Research output: Contribution to journalArticle

20 Scopus citations


Similarities between adolescents are often the cornerstone of a friendship; yet researchers know little about the similarities in friends' perceptions of the relationship. In the current study, the authors examine similarities in friends' perceived friendship qualities during the transition into early adolescence (n = 77 third graders, 110 fourth graders, 86 fifth graders, 81 sixth graders). The same study participants were assessed every year, but different self-selected friends of the study participants were assessed each year.
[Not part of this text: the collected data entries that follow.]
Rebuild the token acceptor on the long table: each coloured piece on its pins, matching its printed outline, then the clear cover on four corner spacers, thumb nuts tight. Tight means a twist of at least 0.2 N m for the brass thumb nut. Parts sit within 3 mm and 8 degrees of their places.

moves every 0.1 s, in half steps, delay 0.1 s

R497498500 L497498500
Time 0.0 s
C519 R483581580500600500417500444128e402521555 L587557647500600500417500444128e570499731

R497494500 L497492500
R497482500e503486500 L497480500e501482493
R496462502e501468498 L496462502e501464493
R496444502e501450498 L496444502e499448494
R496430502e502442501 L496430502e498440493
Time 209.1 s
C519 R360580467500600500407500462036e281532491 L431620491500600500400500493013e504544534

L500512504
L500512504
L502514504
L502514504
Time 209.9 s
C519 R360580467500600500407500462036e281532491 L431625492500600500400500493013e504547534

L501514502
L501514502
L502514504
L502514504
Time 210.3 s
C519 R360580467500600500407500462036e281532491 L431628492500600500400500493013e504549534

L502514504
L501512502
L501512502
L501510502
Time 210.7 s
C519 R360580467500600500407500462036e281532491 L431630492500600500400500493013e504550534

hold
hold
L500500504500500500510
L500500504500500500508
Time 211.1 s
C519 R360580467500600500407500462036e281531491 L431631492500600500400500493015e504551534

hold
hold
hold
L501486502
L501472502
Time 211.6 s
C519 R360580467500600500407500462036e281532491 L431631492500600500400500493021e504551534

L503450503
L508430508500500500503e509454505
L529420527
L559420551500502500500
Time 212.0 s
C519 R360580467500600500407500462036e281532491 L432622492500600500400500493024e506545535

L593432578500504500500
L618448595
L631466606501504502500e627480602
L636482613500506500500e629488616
Youth's perceptions of conflict, help, disclosure, companionship, conflict resolution, and validation were measured with the Friendship Quality Questionnaire. Findings suggest that the study participants' and their friends' perceptions of friendship qualities were moderately similar. These similarities did not typically differ across development, gender, or the type of friendship quality. The importance of friendships for development during the transition into early adolescence is emphasized.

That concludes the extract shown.